Ten percent of Chrysler Group vehicles produced over the past eight years are flex-fuel capable – a greater percentage than any other company, Ridenour claimed.
In 2007, the company will produce 250,000 more E 85-capable vehicles, and in 2008, it will double that number to 500,000, on top of the 1.5m on the roads today.
However, the challenge is to educate the owners of those vehicles, Ridenour added. He said that, starting next year, the Chrysler Group would share an element of General Motors’ “Live Green, Go Yellow” campaign by installing bright yellow fuel caps on each of its FFVs which will allow consumers, at a glance, to know if their vehicle is flex-fuel capable. Additionally, the company will begin badging its FFV vehicles.

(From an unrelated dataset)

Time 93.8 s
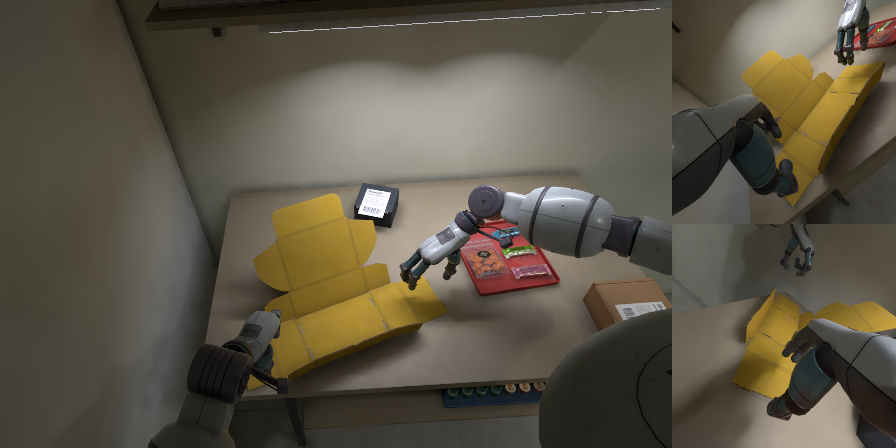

Chrysler also supports biofuels. Each US-market Jeep Liberty (Cherokee for export) is fuelled with B5 (5% biodiesel) at the factory and the programme will continue with the new 2007 Jeep Grand Cherokee CRD – the company’s first diesel-powered full-size SUV with a new 3.0-litre V6 Mercedes-Benz engine.

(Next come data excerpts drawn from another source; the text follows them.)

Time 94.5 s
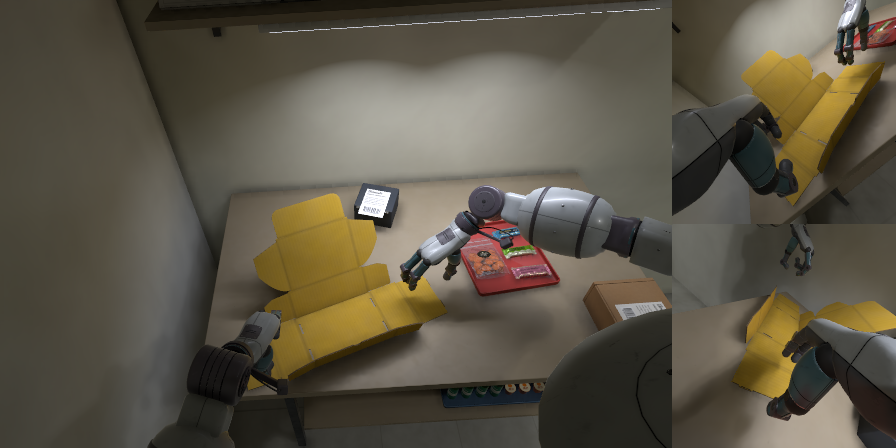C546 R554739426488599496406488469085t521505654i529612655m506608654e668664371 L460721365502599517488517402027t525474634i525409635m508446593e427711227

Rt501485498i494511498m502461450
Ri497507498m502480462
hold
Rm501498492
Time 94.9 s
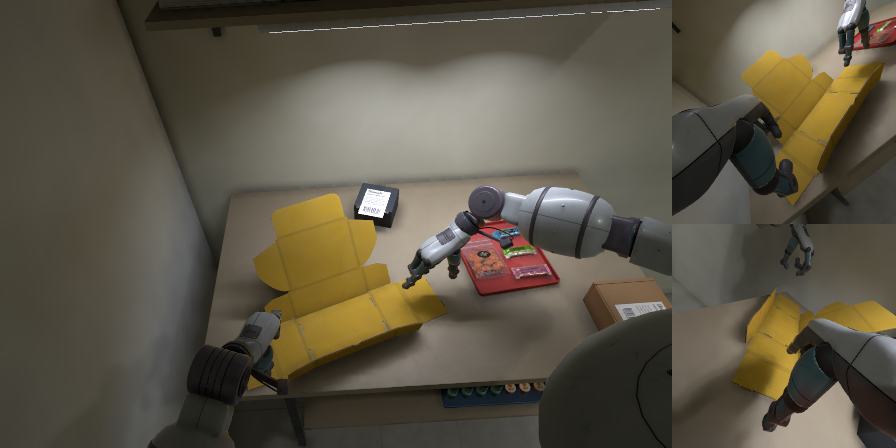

Further out, a new two-mode hybrid system, developed with GM and BMW, “leapfrogs traditional hybrid design by improving fuel economy by up to 25%”. Chrysler will introduce this the Dodge Durango in 2008.
“We are a full-line producer of vehicles, and we intend to compete in multiple powertrain technologies,” said Ridenour. “We know that each has its merits. That’s why we believe in a combination of biofuels, diesels, hybrids, fuel cells and advance gasoline technologies. No one technology will win the day. Bottom line is consumers want choice.
“Our customers will ultimately decide the technologies they want and need to power their vehicles – now and in the future.”